Can Cheap Wine Be Good? And Other Mysteries of the Wine World

Kirsten Lindquist, Arcata Wine Department Heads

Drinking wine is such a wonderful pleasure. But the cost of consuming wine can add up, especially if you want to a have a glass or two with your meal each night. For most of us who enjoy wine, the question becomes: how do you shop for wine that tastes good, but doesn’t break your budget?

Pricing in the wine world can be mysterious—sometimes inexpensive wine tastes great. However, once you understand how winemakers calculate their costs, you can make informed choices and be a smarter wine shopper.

The greatest cost in winemaking is the grapes. If you own the land outright, you don’t have to pay a mortgage or buy grapes from someone else. This substantially reduces the cost of making your wine. Wineries that have been producing for several generations usually own their grapes, which is most often the case with many French, Italian, and Spanish wineries. This explains why inexpensive European wines can taste good, but finding the same quality in wines from west coast states, such as California or Oregon, is harder. 

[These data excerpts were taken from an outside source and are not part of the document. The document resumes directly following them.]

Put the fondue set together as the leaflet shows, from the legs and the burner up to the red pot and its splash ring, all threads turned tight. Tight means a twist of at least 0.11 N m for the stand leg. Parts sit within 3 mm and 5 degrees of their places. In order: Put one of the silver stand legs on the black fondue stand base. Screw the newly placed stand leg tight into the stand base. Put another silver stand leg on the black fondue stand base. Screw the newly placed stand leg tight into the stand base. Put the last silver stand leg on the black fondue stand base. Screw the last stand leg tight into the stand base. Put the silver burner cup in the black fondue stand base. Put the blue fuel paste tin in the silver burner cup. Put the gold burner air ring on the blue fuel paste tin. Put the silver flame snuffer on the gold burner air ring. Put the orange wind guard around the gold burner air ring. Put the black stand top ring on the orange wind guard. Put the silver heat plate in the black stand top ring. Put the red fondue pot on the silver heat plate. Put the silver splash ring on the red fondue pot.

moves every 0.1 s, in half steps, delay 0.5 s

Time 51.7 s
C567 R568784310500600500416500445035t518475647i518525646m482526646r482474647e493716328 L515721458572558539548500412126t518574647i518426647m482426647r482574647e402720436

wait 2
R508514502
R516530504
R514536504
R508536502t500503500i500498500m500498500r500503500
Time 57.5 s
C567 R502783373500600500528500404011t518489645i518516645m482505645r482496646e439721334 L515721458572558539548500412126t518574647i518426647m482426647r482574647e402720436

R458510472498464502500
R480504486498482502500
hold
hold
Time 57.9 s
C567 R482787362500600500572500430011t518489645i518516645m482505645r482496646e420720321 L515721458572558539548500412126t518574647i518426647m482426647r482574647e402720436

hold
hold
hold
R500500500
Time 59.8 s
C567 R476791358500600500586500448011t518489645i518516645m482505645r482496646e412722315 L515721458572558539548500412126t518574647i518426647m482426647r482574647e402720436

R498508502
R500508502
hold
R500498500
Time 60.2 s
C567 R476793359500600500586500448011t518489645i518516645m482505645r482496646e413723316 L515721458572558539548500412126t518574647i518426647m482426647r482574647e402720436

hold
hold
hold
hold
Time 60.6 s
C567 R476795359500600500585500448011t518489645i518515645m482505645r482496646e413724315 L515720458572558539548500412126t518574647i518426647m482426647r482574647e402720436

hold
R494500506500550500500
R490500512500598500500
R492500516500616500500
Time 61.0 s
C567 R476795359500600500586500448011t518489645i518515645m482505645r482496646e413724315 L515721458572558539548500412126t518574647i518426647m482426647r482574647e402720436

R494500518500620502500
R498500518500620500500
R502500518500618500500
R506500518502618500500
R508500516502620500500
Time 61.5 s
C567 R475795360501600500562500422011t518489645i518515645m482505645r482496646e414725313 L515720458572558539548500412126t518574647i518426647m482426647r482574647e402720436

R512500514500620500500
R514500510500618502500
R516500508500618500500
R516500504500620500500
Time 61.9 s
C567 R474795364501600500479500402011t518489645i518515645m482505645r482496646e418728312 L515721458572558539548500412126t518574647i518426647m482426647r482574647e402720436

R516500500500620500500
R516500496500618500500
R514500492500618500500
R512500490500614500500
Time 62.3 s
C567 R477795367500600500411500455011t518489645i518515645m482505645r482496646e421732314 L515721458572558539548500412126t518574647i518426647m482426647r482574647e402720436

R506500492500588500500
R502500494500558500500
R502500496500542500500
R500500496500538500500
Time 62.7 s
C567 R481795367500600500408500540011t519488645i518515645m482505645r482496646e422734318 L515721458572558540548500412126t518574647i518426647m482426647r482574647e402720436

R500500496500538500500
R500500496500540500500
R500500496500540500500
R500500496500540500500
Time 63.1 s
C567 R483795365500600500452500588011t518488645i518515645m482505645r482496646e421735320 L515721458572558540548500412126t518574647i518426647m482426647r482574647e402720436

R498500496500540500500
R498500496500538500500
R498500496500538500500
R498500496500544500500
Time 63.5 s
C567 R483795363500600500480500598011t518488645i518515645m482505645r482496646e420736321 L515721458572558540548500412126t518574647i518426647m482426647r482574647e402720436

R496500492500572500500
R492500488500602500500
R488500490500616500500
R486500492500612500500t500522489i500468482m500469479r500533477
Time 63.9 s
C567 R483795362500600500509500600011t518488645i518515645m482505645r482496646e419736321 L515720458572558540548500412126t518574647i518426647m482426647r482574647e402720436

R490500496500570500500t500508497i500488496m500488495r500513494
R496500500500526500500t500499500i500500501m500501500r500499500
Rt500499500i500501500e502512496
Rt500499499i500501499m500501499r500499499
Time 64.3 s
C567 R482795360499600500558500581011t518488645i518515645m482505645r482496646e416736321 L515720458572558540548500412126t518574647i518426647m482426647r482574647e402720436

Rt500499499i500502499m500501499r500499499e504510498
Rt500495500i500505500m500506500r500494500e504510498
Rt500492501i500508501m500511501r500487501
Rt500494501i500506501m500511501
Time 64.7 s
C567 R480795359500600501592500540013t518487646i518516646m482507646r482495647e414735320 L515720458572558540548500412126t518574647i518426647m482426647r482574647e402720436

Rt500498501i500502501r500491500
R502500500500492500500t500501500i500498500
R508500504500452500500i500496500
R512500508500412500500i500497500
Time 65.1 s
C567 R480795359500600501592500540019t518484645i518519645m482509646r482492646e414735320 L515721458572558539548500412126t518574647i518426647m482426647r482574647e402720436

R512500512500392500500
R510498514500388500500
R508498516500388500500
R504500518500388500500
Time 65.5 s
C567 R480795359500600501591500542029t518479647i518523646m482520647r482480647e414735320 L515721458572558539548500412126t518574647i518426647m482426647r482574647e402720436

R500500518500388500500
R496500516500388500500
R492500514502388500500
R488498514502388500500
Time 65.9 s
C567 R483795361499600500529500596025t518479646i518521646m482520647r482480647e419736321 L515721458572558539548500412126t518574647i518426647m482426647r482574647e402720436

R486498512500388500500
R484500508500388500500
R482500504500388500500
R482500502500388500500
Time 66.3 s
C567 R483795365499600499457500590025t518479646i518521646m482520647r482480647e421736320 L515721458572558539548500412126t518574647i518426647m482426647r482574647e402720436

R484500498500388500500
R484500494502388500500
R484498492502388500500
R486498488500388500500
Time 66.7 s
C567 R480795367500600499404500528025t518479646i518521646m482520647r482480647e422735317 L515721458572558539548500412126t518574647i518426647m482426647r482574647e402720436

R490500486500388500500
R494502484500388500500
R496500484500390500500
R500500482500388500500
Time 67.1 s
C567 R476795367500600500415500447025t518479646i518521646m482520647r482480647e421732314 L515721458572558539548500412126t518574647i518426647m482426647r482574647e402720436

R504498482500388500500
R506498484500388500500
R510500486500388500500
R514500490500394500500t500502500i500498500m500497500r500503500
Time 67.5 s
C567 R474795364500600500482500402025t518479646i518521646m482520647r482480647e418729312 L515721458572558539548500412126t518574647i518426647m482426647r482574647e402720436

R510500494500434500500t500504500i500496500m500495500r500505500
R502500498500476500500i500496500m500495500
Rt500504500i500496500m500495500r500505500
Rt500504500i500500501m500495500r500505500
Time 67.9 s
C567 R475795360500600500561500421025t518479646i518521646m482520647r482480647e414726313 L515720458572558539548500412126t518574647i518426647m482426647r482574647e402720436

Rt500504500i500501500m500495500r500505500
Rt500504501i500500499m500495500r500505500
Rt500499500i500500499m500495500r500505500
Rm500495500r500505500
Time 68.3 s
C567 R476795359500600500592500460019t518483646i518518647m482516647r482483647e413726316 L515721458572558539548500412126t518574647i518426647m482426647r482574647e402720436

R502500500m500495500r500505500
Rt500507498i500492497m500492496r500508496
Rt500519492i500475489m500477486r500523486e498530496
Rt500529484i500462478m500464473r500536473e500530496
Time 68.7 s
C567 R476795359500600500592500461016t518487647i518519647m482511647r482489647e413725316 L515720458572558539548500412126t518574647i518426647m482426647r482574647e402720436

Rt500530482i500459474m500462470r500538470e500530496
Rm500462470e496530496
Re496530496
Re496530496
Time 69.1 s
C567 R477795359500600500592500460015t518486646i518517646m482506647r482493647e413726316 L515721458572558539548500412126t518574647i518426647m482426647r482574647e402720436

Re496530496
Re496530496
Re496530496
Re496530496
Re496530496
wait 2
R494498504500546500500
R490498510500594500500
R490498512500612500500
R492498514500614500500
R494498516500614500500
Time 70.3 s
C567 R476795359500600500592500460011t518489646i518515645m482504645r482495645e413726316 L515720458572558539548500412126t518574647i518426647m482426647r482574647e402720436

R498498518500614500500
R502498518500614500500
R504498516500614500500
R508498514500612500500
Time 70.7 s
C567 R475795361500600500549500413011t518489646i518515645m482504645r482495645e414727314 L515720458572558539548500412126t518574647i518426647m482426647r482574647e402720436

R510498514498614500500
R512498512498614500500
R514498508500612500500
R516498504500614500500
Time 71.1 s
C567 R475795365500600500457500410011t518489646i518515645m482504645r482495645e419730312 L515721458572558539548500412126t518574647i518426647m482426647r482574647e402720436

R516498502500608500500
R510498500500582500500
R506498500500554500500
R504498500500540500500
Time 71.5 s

As with all human-made goods, mass production reduces costs and allows the seller to sell for less. Wine is no different. Well-known brands such as Bogle or Fisheye produce thousands of cases of wine, so their prices are lower. The grapes for those wines are sourced from multiple places and are produced to taste the same each year. Cabernet Sauvignon 2014 should taste the same as 2015, etc. It is this consistency that makes them popular.

When a wine is made from grapes that are all grown in a specific vineyard, the flavor of the wine is more distinct because the grapes were all produced in the exact same climate and in the same soil. This is what “terroir” is; wine that tastes of grapes grown in a specific location and climate in a specific year. When a winemaker can make a wine that is this specific, it makes the wine unique, and in the wine world, uniqueness is prized and often more costly. Much of the mystery of labeling on European wine is to designate regions and vineyard-specific wine for people who understand those specifics and know what they want to drink. 

California and Oregon wines also display vineyard names and regions, known as AVAs – American Viticultural Areas. Napa, Sonoma, Los Carneros, and yes, even Willow Creek, are designated AVAs. When a wine label has those words on it, that means the grapes were grown in that location, and are not diluted by grapes from somewhere else. Wine using grapes from multiple AVAs produce good tasting wine, but in the wine world, the higher prices are reserved for wines produced from grapes grown in AVAs with the most desirable terroir, such as Cabernet Sauvignon from Los Carneros in Napa Valley or Pinot Noir from Anderson Valley.

Wine made locally by Humboldt winemakers is usually higher priced than other California wines, because small producers have to buy their grapes from a farmer. So the extra $5-8 dollars a bottle you pay for a local wine is not padding the pocket of the winemaker, it is covering their costs of production. Buying local wine is supporting your neighbor’s livelihood.